Court Dismisses Charles Schwab Suit that Challenged FINRA on Class Action Waivers

Filed in: Unfair Securities PracticesFINRA Securities Arbitration
Posted: May 13, 2012 @ 3:43 pm - Nicholas Guiliano
    A federal court in California dismissed a complaint filed by Charles Schwab Corp. that tried to block regulators from disciplining the brokerage firm for embedding a clause in its customer account agreements that precludes class-action lawsuits.

The Financial Industry Regulatory Authority (FINRA) alleged in a complaint filed in February with its Office of Hearing Officers that Schwab added a "Waiver of Class Action or Representative Action" to more than 6.8 million customer account agreements in October 2011 that would prohibit customers from starting or joining class-action lawsuits against the brokerage firm.

The complaint said that the class action waiver would incorrectly lead millions of Schwab customers to believe that they did not have the right to bring or participate in class action against Schwab, or to consolidated their claims before an arbitration panel, rights customers clearly have per FINRA rules.

Schwab responded to FINRA's complaint by filing a complaint of its own one day later in the U.S. District Court for the Northern District of California. On May 11, Magistrate Judge Elizabeth Laporte granted FINRA's motion to dismiss Schwab's complaint, according to a report from Reuters.

The Reuters report quoted lawyers familiar with the case as saying it raised significant investor protection issues.

Small investors often have no way to recover losses from fraud or other misconduct unless they band together in a class action because their claims may not be worth enough to pursue individually in a cost effective way. The waivers in Schwab's customer account agreements would leave many investors with no access to a legal process for recovering their losses, the lawyers said.

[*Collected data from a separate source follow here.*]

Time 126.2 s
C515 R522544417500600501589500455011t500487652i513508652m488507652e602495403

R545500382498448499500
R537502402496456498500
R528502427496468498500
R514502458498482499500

If Schwab had succeeded in blocking FINRA's disciplinary action, it could have led other firms to include class action waivers in their arbitration agreements, which could weaken FINRA's control over its own enforcement process, the lawyers told Reuters.

Schwab also placed a provision in its account agreements that required customers to agree that arbitrators would have no authority to consolidate claims from multiple parties.

These consolidated claims are common, according to the lawyers interviewed by Reuters. Such arbitrations usually have far fewer claimants than class action suits, but both consolidated arbitrations and class actions typically involve claims under $10,000, and both are ways to make the pursuit of smaller claims cost effective.

Ryan K. Bakhtiari, president of the Public Investors Arbitration Bar Association, an Oklahoma-based group of securities arbitration lawyers, told Reuters that the court's decision was a great one for investors, and that FINRA rules are clear and unequivocal: Schwab does not have the right to prohibit class actions.

FINRA's complaint stated that FINRA's Code of Arbitration Procedure makes it clear that class action suits are permitted under its rules of arbitration. The rules state that an arbitration agreement may not be enforced against a claimant if the claimant is part of a putative class, and that an arbitration may only proceed it the class is not certified, de-certified, or if that particular claimant is excluded or withdraws for some reason.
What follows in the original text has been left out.